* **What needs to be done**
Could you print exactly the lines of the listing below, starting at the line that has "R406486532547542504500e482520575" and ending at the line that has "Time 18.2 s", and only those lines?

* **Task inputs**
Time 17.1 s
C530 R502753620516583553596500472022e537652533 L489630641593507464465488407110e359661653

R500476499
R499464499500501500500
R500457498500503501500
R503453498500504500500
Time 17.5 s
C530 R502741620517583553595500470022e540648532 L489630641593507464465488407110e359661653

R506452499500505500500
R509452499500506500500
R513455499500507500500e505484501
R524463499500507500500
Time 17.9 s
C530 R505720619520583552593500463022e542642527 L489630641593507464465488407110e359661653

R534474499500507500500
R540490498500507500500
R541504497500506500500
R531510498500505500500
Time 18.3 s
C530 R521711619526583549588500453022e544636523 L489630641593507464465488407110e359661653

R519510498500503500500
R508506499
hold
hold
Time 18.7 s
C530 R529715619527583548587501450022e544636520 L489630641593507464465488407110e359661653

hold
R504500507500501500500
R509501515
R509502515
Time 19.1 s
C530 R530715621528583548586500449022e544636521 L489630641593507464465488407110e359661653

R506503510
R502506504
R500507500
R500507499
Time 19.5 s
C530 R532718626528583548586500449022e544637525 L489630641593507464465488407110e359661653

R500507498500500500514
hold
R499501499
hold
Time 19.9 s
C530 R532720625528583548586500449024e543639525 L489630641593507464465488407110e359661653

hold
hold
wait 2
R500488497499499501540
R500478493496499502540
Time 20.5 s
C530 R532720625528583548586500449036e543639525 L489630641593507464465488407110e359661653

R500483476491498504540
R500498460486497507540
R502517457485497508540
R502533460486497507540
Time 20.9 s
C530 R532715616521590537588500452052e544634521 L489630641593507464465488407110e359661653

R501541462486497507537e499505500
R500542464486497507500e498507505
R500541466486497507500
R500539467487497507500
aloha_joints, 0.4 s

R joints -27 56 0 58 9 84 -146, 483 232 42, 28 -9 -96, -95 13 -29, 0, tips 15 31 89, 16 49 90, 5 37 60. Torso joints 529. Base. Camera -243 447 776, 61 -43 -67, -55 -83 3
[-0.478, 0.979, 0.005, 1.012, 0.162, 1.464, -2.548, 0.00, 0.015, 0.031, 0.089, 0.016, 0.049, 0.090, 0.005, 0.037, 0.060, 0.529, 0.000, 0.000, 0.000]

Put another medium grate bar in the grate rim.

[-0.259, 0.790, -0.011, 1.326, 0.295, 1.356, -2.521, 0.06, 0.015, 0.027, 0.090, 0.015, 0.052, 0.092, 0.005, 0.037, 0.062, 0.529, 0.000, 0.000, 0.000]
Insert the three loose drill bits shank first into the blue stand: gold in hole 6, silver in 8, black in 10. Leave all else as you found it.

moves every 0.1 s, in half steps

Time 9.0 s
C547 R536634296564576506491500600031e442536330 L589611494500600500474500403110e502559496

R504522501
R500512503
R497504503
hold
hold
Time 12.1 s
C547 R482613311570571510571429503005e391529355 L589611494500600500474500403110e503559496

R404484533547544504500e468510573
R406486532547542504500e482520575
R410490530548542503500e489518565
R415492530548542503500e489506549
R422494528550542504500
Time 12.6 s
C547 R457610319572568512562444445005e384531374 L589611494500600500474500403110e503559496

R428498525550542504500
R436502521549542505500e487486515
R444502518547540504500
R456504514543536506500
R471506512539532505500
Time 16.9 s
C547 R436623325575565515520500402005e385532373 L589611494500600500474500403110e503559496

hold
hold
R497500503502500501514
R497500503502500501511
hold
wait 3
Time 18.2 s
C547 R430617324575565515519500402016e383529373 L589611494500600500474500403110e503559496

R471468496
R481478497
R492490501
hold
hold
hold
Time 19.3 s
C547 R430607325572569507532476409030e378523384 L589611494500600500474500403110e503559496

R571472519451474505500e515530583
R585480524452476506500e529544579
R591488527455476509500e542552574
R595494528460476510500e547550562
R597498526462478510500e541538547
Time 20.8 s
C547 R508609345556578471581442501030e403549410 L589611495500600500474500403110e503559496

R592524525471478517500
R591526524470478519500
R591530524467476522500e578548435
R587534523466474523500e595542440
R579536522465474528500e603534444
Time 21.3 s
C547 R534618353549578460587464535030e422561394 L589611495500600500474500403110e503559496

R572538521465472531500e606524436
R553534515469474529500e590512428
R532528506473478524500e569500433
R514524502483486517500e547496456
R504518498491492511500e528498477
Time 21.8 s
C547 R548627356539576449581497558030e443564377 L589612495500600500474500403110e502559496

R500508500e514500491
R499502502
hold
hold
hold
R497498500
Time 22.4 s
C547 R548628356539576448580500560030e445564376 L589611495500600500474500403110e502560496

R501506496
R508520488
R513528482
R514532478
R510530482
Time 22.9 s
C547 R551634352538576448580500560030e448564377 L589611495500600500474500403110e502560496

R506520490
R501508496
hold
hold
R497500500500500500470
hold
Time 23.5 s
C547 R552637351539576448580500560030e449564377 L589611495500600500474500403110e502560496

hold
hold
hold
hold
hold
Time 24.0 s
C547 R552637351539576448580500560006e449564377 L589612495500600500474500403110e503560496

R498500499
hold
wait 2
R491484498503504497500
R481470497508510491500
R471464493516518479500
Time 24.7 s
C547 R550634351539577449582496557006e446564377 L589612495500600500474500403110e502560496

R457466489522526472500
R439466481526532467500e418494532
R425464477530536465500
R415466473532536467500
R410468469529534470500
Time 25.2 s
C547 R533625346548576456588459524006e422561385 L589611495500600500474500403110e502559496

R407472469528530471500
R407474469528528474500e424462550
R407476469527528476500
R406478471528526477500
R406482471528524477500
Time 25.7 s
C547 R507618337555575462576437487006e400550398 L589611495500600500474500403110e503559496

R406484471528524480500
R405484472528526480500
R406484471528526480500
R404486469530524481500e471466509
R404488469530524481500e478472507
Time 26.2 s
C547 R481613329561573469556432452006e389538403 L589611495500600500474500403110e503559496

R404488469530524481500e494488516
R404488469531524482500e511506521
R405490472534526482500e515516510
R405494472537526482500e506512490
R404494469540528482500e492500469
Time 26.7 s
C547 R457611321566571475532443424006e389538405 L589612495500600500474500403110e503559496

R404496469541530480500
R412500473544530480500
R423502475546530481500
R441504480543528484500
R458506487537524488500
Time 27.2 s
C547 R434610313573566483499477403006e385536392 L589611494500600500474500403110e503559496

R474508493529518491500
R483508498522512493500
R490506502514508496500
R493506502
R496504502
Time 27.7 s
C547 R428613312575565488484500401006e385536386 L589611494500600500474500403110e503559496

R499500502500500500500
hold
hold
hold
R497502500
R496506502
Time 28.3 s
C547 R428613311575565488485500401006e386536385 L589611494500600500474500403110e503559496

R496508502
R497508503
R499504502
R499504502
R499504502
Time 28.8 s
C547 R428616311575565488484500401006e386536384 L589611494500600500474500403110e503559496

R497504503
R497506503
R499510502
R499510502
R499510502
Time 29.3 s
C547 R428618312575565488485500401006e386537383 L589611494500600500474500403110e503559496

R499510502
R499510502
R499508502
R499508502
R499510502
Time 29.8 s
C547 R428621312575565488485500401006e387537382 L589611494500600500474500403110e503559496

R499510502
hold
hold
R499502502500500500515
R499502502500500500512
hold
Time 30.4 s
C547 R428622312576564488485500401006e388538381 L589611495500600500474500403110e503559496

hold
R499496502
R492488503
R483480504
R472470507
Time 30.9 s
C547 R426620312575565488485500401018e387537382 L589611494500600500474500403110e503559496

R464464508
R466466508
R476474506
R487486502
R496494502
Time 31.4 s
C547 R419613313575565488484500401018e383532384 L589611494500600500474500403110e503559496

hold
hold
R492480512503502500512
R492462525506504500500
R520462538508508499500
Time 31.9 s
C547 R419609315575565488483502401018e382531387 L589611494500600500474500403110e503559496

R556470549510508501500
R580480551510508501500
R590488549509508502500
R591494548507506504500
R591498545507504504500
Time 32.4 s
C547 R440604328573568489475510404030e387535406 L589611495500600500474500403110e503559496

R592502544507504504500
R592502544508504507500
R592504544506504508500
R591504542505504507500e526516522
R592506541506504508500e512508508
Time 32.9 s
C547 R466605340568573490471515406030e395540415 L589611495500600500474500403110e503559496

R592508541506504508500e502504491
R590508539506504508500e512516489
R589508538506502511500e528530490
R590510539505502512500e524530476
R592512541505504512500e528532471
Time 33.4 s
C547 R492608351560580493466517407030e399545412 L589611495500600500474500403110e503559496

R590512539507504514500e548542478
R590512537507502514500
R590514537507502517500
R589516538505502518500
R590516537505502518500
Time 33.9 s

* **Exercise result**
R406486532547542504500e482520575
R410490530548542503500e489518565
R415492530548542503500e489506549
R422494528550542504500
Time 12.6 s
C547 R457610319572568512562444445005e384531374 L589611494500600500474500403110e503559496

R428498525550542504500
R436502521549542505500e487486515
R444502518547540504500
R456504514543536506500
R471506512539532505500
Time 16.9 s
C547 R436623325575565515520500402005e385532373 L589611494500600500474500403110e503559496

hold
hold
R497500503502500501514
R497500503502500501511
hold
wait 3
Time 18.2 s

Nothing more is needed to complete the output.